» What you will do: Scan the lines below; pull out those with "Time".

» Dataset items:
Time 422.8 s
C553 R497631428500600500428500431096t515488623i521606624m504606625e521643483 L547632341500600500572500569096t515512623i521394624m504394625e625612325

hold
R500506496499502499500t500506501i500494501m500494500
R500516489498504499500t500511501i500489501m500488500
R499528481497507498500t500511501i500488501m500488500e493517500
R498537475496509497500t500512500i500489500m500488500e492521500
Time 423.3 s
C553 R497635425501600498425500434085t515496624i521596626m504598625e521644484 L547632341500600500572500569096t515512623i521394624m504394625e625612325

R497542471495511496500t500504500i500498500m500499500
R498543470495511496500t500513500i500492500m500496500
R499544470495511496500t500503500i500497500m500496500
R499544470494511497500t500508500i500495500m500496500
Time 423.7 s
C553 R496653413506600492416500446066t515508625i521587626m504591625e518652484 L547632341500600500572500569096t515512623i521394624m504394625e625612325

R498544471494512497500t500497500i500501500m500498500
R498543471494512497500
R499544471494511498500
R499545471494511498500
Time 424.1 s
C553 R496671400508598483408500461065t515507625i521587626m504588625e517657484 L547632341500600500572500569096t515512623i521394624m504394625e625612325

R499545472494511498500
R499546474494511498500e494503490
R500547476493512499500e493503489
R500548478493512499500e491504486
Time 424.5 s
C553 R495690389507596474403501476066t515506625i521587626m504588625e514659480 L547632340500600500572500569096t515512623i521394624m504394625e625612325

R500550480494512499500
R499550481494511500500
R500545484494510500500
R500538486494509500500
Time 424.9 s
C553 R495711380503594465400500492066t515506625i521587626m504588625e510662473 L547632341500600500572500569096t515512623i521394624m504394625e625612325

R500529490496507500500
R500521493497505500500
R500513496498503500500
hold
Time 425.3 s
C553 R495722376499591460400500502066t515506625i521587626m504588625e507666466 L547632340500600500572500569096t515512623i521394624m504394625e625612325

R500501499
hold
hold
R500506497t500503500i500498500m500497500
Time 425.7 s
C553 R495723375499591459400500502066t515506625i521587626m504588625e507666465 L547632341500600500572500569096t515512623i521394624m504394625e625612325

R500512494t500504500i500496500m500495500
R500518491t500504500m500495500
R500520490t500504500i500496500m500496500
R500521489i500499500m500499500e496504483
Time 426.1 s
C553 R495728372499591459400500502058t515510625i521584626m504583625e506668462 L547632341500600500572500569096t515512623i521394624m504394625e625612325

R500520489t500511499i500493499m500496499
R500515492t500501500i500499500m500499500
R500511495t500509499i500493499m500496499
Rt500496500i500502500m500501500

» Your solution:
Time 422.8 s
Time 423.3 s
Time 423.7 s
Time 424.1 s
Time 424.5 s
Time 424.9 s
Time 425.3 s
Time 425.7 s
Time 426.1 s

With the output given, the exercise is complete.